Kevin Ranson @ MovieCrypt.com
Timur Bekmambetov – His work on films like Night Watch, Wanted, and Abraham Lincoln: Vampire Hunter shows a uniquely cinematic vision. Working within a primarily visual medium, a new perspective doesn’t come around very often, but here’s a director that fearlessly tries to show us new things in new ways. He makes the mundane exciting and the exciting amazing, just by changing up the perspective we’re used to. It doesn’t always work perfectly in every scene or film, but the work is unmistakably his.
Jamie S. Rich @ DVDTalk.com
Billy Wilder was the first classic director I knew by name, and the first to distract a child in the 1980s from Steven Spielberg and John Hughes and show me the value of those weird artifacts they aired on afternoon television. As I dug deeper, I was fascinated by the breadth of his efforts.
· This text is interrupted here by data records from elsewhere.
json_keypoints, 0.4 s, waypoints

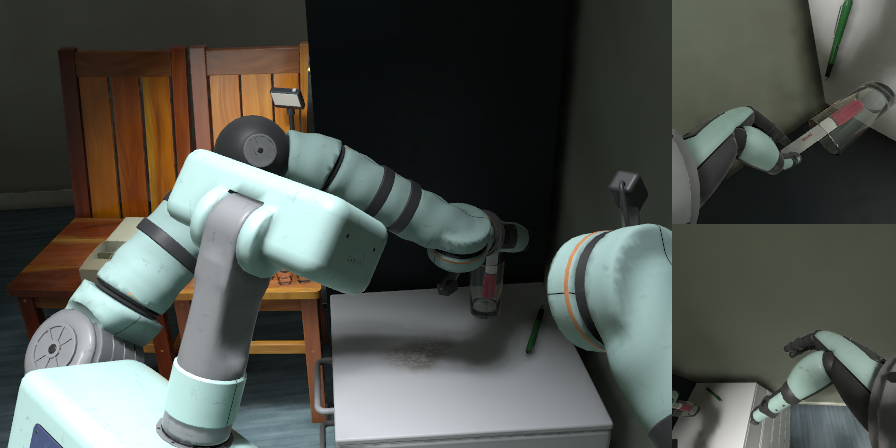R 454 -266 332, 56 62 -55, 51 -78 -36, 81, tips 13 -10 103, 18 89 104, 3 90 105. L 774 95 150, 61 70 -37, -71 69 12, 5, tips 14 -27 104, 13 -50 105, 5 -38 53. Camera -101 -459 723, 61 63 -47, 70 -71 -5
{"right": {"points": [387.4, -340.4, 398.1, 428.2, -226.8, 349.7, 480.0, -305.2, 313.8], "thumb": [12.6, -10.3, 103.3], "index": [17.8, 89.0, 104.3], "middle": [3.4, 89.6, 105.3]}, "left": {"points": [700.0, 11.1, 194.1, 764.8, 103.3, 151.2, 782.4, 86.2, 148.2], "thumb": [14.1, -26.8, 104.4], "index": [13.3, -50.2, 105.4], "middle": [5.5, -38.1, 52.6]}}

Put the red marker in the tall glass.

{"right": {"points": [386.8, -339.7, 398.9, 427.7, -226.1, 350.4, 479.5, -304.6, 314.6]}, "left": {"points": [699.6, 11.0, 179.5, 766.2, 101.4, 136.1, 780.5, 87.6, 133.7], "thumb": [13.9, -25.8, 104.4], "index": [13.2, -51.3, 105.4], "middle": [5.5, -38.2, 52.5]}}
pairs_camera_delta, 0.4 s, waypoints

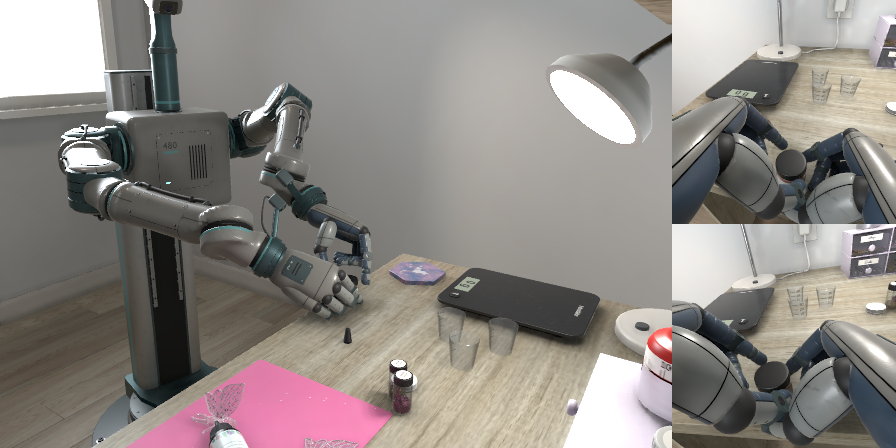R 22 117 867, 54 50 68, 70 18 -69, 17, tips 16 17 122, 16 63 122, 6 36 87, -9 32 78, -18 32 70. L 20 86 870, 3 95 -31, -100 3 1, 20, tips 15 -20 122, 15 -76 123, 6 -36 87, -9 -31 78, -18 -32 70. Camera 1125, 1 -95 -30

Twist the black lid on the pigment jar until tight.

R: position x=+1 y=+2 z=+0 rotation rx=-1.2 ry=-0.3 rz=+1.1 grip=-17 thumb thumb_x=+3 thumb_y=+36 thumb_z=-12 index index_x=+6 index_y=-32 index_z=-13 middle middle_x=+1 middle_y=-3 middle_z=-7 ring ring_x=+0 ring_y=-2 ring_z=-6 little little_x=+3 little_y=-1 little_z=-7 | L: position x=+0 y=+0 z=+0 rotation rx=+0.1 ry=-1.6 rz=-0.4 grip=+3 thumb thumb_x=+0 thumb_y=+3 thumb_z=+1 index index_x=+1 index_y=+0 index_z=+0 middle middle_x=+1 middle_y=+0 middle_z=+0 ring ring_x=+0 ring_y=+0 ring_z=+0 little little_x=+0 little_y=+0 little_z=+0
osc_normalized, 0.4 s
While one could argue his primary talent was in comedy, the truth was, he was more a student of human behavior, and he adjusted his filmmaking to find the most direct way of delivering his story.
Then again, it wasn’t so strange for an Old Hollywood director to have movies as diverse as the alcoholic drama The Lost Weekend and the exaggerated farce Irma La Douce on his resume. Both are marked by clear and elegant storytelling, and characters that pushed through their struggles with a dogged perseverance and (sometimes) repressed rage. William Holden gritting his teeth through the worst of times in a POW camp in Stalag 17, Jack Lemmon biting his lip while his heart breaks in The Apartment, Fred MacMurray ignoring the little man in his guy (and standing next to him) in Double Indemnity, Audrey Hepburn finding the courage to chase the right man in Sabrina–individual people in individual films, all totally different, all sublimely entertaining.
Robert Roten @ Laramie Movie Scope
Darren Aronofsky has what I look for in a director: the willingness to take on really risky and ambitious projects like “The Fountain”, “Pi” and “Requiem for a Dream.”